Se a burguesia se valeu em séculos anteriores dos veículos de comunicação para “vender” suas idéias e assim derrubar reis e governos, no século XX as aspas se tornaram desnecessárias, e a expressão se realiza em toda sua crueza. Com o estabelecimento da indústria cultural, a ideologia passa a ser o próprio produto que a burguesia vende. Se a função da ideologia burguesa é promover seu interesse particular à condição de interesse geral, a indústria cultural materializa isso como nunca antes sob a forma de dividendos. Ao lucro privado do empresário corresponde a

(in)satisfação do consumidor na busca de entretenimento, informação, fruição etc. E na América Latina, como se vê, não aconteceu de forma diferente.

O controle político que pode se materializar na forma de censura, regulação ou mesmo da exploração direta por parte do Estado foi abdicado em nome do controle econômico, que entrega ao mercado e ao poder privado o papel de estruturadores do conteúdo e da forma da comunicação de massa. Vê-se no âmbito da cultura a repetição do mito capitalista do “trabalho livre”, em que o poder coercitivo em sua forma mais crua é suspenso em nome de um tipo de dominação mais difusa, porém, mais efetiva. Se é verdade que os indivíduos donos de meios de comunicação de massa não interferem diretamente na produção dos conteúdos, como atestam seus vários defensores, também é verdade que não o fazem por não ser preciso, haja vista que já compõem o grupo dos maiores beneficiados com a forma atual de funcionamento da indústria cultural. Ao mesmo tempo, apenas aparentemente de forma paradoxal, esses mesmos indivíduos detêm o poder, que emana de sua posição, de interferir pontualmente na produção de conteúdos e na definição das perspectivas se acharem necessários, como comprovam inúmeros casos na história da América Latina e do mundo.

O processo de consolidação das indústrias culturais nacionais se valeu, ainda, da dinâmica de entrada de capital internacional (primordialmente estadunidense) na América Latina nas décadas de 1950, 60 e 70. Corporações como NBC, ABC, CBS e Time-Life injetaram capitais nos mercados de comunicação fundamentais para a estruturação da nova fase, o que sobrepujou grandes representantes do momento anterior como os Diários Associados de Assis Chateaubriand.
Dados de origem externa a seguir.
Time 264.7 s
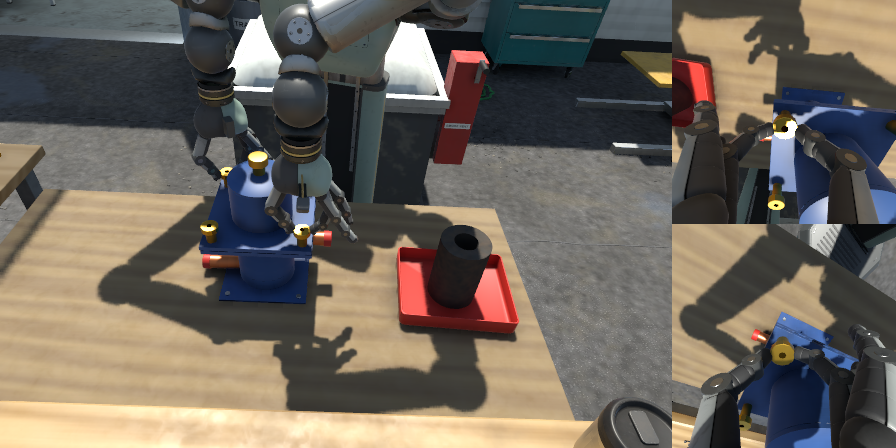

A modernização do setor que contou com tal apoio criou um hiato entre as empresas líderes supercapitalizadas e a série de outros concorrentes.
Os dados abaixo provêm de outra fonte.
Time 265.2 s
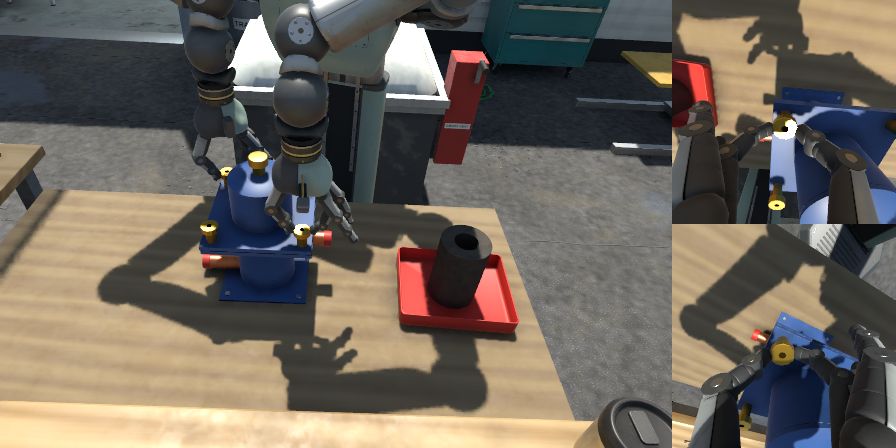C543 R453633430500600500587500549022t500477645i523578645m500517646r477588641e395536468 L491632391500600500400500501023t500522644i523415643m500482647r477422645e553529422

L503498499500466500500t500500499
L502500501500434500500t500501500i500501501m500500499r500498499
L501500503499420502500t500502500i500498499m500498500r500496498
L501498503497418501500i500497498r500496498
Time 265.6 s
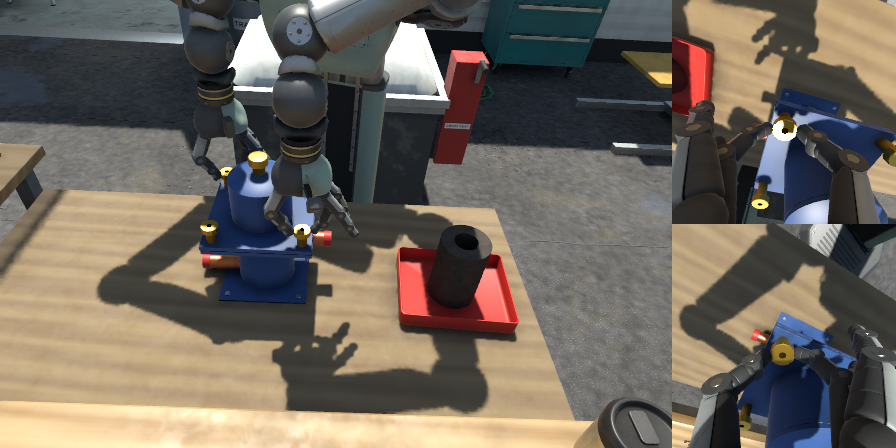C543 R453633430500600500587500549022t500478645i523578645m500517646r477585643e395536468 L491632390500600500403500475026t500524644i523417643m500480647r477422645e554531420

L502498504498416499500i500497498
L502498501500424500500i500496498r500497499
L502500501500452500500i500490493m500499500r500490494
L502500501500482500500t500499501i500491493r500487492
Apesar desse movimento inicial, seguiu-se uma redução da influência americana (STRAUBHAAR, 1983) e o capital estrangeiro foi obrigado a se retirar do setor, resguardando o domínio direto sobre as máquinas nacionais de produção simbólica para as burguesias nacionais. Isto de certa forma atendeu as reivindicações de movimentos progressistas que questionavam a assimetria internacional no fluxo de comunicação (UNESCO, 1983), no entanto expressou também as limitações de tal bandeira que não conseguiu ultrapassar os limites do nacionalismo. As décadas de 1970 e 80, apesar de já sentirem sintomas da crise do modelo desenvolvimentista, assistiram a consolidação e fortalecimento de mega-estruturas de comunicação como as Organizações Globo e a Televisa, que comprovam o poderio das indústrias culturais latino-

americanas frente aos interesses dos capitais internacionais por um lado e às reivindicações por democratização da comunicação por outro.

Quando a crise atingiu em cheio países como o Brasil, os eixos centrais do novo modelo de comunicação já estavam assentados de forma suficiente para que fosse assegurada a sua manutenção. A infra-estrutura já havia sido levantada pelo Estado e as posições dos empresários de radiodifusão em geral já estavam distribuídas de tal forma que permaneceram praticamente as mesmas ao longo dos próximos trinta anos.